At a rocky moment in my marriage, I traveled to Rome with my husband and two children and walked on the literally rocky terrain of the Forum, teetering on the edge of marital discord and even rupture. Not long after our return, I sat at my desk and in my story, Crying in Italian, I created an unhinged wife and mother who wanders off from her family and is seduced by the sight of young lovers in the Roman ruins. She longs to be free of the constraints of her life—jettisoning her husband and children for what she imagines is a more passionate existence. She literally stumbles and, without giving away the ending, finds herself on the precipice. The writing of that story helped me with my footing in my marriage and my life back home. It didn’t solve my problems, but by imagining a woman who risks all, I didn’t have to. And dear reader, I’m happily married to this day.
Writing my long story Her Mother’s Garden, which was also inspired by real events, helped me through the loss of my parents. Some years ago, they sold the house where I had grown up and it was subsequently torn down. But worse, the stunning garden my mother had cultivated for over forty years was bulldozed. Rhododendrons heavy with magenta blooms, pink climbing roses crowning an arbor, royal blue iris standing at attention beside a shaded pool where golden carp circled at dusk were all relegated to memory. Then came the illnesses, the falls, the strokes, and finally, death, first my father and then my mother. Like other members of my family, I tried my best to process this period of sorrow. But only by writing a story about a daughter’s attachment to her mother’s garden, and the sad experience of watching her parents age and her childhood recede, was I able to move forward.

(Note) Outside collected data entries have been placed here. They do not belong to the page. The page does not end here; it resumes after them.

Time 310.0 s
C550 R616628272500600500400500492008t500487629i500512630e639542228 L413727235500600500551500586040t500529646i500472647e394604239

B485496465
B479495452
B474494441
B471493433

Writing this story hollowed me out and left me feeling spent, but the surprising end helped me to stand again on my own two feet. After many drafts, I came to realize that the daughter needed something specific to happen to make her understand she must leave the haunted landscape of her childhood. Nudged off the garden path, she finally steps outside the cloistered loveliness of her mother’s garden—as did I.
After finishing that story, I felt quite different, not only about my past, but my future. I hope readers will feel similarly when they read it. A good work of fiction should leave us better prepared for what we face off the page—not in a prescriptive way, but by enlarging our human understanding. The tales we read, and those we write, should be rich with a dark, nourishing soil—to continue the garden metaphor—that allows us to thrive and grow upward into sunlight.

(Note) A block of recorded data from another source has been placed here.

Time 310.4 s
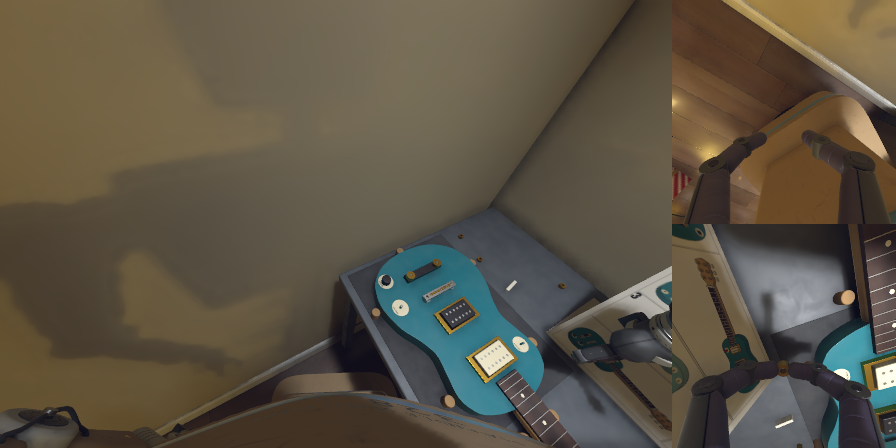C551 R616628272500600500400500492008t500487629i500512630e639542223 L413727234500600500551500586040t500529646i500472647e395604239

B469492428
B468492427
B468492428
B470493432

According to Professor Laurie Santos in her PSYC 157: Psychology and the Good Life—the most popular class in the history of Yale University—genetics shape roughly 50 percent of our chances for happiness, while ten percent is dictated by circumstances beyond our control. But the final 40 percent is determined by our thoughts and attitudes. Novels and stories that infuse themselves into our consciousness and reshape how we see the world can tip that crucial 40 percent towards happiness.

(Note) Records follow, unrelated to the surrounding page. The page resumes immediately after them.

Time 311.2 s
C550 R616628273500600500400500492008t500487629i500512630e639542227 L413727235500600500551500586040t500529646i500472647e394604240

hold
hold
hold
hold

Though, in the end, perhaps simple happiness is one of the least rewards of reading and writing fiction. A deeper, more profound understanding of life through literature can outweigh all of this year’s self-help bestsellers promising easy rewards. For as we go in search of greater meaning in life, we can do no better than to open a good book of fiction and let ourselves remember who we are at our most complex and real.